This morning I read this; http://www.guardian.co.uk/society/2011/aug/14/miranda-sawyer-midlife-crisis-mortality. It’s a well written, thought-provoking piece; humorous & very relevant to those of us ‘of a certain age’.
I, too have lived over half of my life; I’m 45, I’m a Mum, I’ve done stuff. Admittedly not very MUCH stuff in the great scheme of things but, thanks to all the sacrifices made over the years, I still have so MUCH to fit into my remaining years! Well, actually, I probably don’t. Just as the kids were reaching an age of independence & I could almost TASTE my forthcoming freedom, the shit well and truly hit the fan.
It’s not often that I really allow myself to look too hard into the future. My future, you see, is going to be very different from yours. Upsizing or downsizing the home, learning to love gardening, 3-month cruises around the Med, teaching the grandkids to kick a ball, learning how to speak Japanese, churning out that novel inside you – all that kind of stuff is probably beyond me. My future looks more like this;
1. Going back to New Zealand – never going to happen. Disability Benefits don’t pay that well & how the hell would I manage the flight/getting around?
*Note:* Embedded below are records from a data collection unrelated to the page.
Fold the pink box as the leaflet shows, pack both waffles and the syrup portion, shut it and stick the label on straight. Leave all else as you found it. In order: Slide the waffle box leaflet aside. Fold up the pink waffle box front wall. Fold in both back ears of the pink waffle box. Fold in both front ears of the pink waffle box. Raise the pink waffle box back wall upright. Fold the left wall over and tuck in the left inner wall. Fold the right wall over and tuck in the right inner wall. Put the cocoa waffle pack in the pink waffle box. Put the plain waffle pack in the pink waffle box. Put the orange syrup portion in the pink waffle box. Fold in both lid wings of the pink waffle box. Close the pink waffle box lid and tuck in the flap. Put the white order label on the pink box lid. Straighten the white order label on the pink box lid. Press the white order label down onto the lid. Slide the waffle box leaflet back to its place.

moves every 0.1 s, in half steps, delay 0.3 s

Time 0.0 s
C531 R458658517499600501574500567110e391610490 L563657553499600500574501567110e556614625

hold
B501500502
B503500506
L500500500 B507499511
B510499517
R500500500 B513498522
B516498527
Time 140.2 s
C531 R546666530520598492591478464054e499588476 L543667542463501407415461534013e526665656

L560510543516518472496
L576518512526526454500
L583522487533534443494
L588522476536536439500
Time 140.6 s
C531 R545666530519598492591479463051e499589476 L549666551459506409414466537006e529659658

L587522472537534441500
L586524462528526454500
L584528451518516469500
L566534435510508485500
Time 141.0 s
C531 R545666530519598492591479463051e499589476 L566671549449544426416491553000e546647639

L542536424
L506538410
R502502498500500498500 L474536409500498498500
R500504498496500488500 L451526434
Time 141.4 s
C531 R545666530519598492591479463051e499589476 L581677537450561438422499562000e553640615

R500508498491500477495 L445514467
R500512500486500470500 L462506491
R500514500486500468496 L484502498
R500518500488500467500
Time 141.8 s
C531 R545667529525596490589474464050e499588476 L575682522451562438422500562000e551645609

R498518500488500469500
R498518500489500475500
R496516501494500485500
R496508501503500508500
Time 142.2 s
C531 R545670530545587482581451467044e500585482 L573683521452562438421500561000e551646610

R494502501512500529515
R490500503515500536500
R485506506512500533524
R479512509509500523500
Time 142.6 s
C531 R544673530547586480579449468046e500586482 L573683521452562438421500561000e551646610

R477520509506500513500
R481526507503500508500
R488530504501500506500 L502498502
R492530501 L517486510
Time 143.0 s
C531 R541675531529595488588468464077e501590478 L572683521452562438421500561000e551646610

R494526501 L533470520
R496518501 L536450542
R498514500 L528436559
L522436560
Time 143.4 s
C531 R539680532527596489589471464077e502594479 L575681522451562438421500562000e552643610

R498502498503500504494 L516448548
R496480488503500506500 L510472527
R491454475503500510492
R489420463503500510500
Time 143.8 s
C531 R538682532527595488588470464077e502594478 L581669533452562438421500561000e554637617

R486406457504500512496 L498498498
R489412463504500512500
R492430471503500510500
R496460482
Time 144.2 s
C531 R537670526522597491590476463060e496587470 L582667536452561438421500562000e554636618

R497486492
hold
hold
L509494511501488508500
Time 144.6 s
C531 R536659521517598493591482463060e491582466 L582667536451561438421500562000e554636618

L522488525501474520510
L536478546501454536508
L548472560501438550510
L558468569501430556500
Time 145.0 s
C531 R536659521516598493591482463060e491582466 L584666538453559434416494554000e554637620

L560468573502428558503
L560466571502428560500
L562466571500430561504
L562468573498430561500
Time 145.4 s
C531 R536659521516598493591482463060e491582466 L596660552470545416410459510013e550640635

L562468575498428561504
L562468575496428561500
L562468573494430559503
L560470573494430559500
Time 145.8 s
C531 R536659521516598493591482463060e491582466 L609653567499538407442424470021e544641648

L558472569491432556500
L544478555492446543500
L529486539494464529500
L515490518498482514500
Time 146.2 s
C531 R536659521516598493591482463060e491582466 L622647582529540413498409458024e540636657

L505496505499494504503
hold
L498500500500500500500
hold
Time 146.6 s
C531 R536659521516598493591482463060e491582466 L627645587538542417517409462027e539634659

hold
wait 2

2. Grandchildren – (now this one really hurts) You know that downy softness of a newborn’s cheek? I’ll never, ever feel that again. I simply won’t be able to FEEL my grandchildren at all. I wouldn’t trust myself NOW to be able to hold a wriggling infant with these numb hands, never mind in a few years’ time. Maybe I could learn to change a nappy with my feet – except I haven’t felt those for over a decade either! The simple charm of being able to take my grandchildren for a stroll in their pushchair will never happen for me. I’m not looking forward to arriving at this particular milestone at all.
3. Learning stuff/writing that novel – I can barely concentrate through a reasonably long film & I forget words all the time; simple words like chair, book, kettle. I talk as if someone is randomly pausing the tape!
4. Holidays generally – organising a holiday when you’re disabled is like trying to perform origami with water. Where is suitable to stay? How will I get there? Does it have the adaptations I need or can muddle through with? Will it actually be worth all the effort and EXPENSE? Yes, often holidays for those of us with mobility issues are so bloody dear. I think folk assume that disabled people shit gold or something & I can assure you we don’t!
5. How much longer am I going to be able to walk? I say ‘walk’ but, currently, it’s more of a totter; a dodder; a shuffle and even that can’t go on for very long at all. Living Room to Toilet & back – that’s pretty much the limit. If I make myself a cuppa I have to sit down halfway through.
6. Talking of the toilet, my bladder’s on its way out; belligerent & unreliable. If I can get through the week sans pissing on myself, it’s a Tiny Triumph.
7. The Guilt. The guilt of subjecting your family to a Diminishing Parent. Keeping a lid on frustrations & concealing the latest symptoms for as long as possible. Staying involved & engaged & smiling; always smiling.
So, here I am, over halfway through my life. I looked to the future today & I’m really going to have to kick its arse!